## Gamma Transition

The gamma decay brings a excited nucleus to a lower energy state by emitting a photon. Photon carry angular momentum with intrinsic spin of 1. Its parity is positive. Thus, we have three constrain from conversation laws immediately.

$E_f = E_i + \hbar \omega$

$J_f^{\pi_f} = J_i^{\pi_i} + L$

where $E$ is the energy of the nucleus, $\hbar \omega$ and $L$ are the photon energy and angular momentum respectively. We also have to consider the parities of electric and magnetic transition are different.

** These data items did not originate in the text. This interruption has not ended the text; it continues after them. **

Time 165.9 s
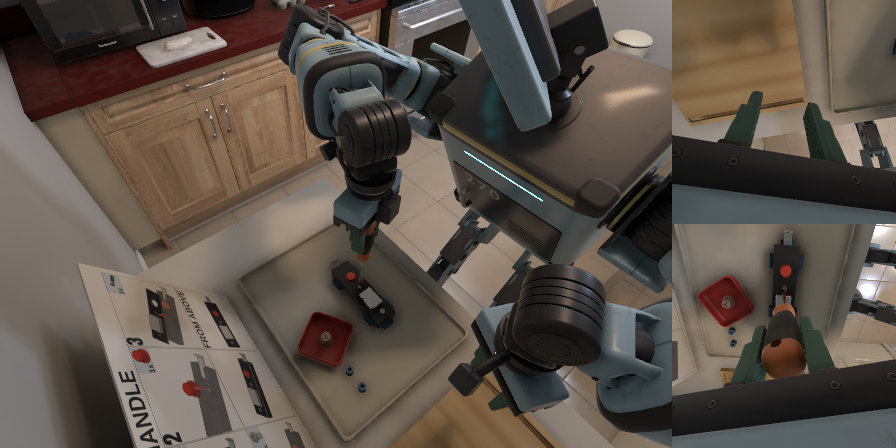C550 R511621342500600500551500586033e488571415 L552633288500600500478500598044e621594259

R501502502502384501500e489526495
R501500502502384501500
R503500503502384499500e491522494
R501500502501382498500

To calculate the transition rate, we can start from a classical equation of power emission from an antenna, since the photon energy is quantized, the transition rate [number of photon emitted per time] is the power divided by a photon energy.

$T(qL) = \frac{2(2L+1)}{\epsilon_0 L [(2L+1)!!]^2 \hbar} (\frac{\omega}{c})^{2L+1} B(qL)$

where $qL$ is the electromagnetic multipole with angular momentum $L$, and $B(qL)$ the the reduced transition probability, it is equal to the square of the magnitude of the transition matrix element $M_{fi}(qL)$.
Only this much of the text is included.